Published on 14 March 2017

Healthcare professionals have highlighted that the onset of type 2 diabetes, or a rapid deterioration in people that have the condition could be an early warning sign of pancreatic cancer.

Researchers found that almost half of people with type 2 diabetes that had pancreatic cancer were diagnosed within one year of being diagnosed with type 2 diabetes.

The study looked at almost 1 million people with type 2 diabetes in Lombardy (Italy) and Belgium. Findings of the study by researchers in France were presented at the European Cancer Congress 2017 (ECCO) recently.

Alice Koechlin, from the International Prevention Research Institute in Lyon, France, who carried out the study, said: “In Belgium 25% of cases were diagnosed within 90 days and in Lombardy it was 18%. After the first year, the proportion of diagnosed pancreatic cancers dropped dramatically.”

Researchers found that people with type 2 diabetes who were able to continue with oral anti-diabetic drugs, patients in Belgium and in Lombardy were more likely to be diagnosed with pancreatic cancer in the first three months after their first prescription for incretins (metabolic hormones that stimulate the pancreas to produce more insulin to lower blood glucose levels). Over time this risk fell after the first year of being diagnosed with type 2 diabetes.

Among people who already had type 2 diabetes and were managing the condition with oral anti-diabetic drugs, the switch to incretins or insulin happened faster among people with type 2 diabetes who were subsequently diagnosed with pancreatic cancer. In addition, a deterioration in their condition was linked with a higher risk of being diagnosed with pancreatic cancer.
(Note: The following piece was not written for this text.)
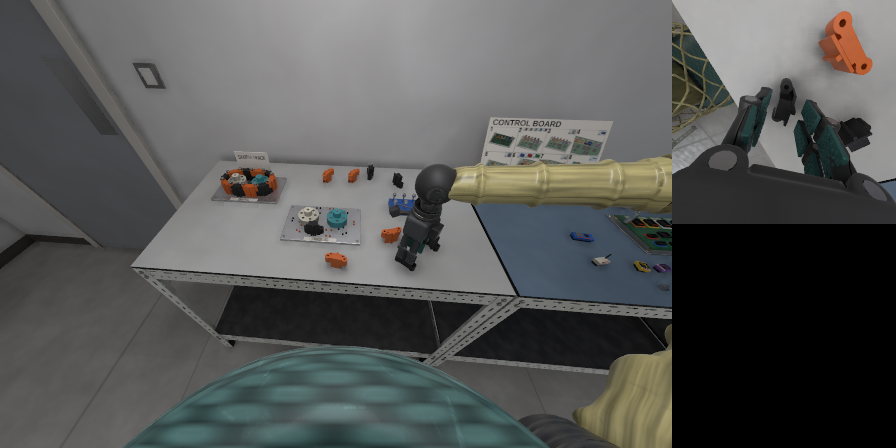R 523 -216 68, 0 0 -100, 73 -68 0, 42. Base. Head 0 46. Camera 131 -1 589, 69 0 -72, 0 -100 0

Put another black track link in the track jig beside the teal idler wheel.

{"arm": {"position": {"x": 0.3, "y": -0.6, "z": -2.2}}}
Professor Philippe Autier, from the International Prevention Research Institute and co-author of the study, added: “Although it has been known for some time that there is an association between type 2 diabetes and pancreatic cancer, the relationship between the two conditions is complex.

“Doctors and their patients with diabetes should be aware that the onset of diabetes or rapidly deteriorating diabetes could be the first sign of hidden pancreatic cancer, and steps should be taken to investigate it.”

Ms Koechlin added: “There is currently no good, non-invasive method for detecting pancreatic cancer that is not yet showing any visible signs or symptoms. We hope that our results will encourage the search for blood markers indicating the presence of pancreatic cancer, which could guide decisions to perform a confirmation examination like endoscopy.”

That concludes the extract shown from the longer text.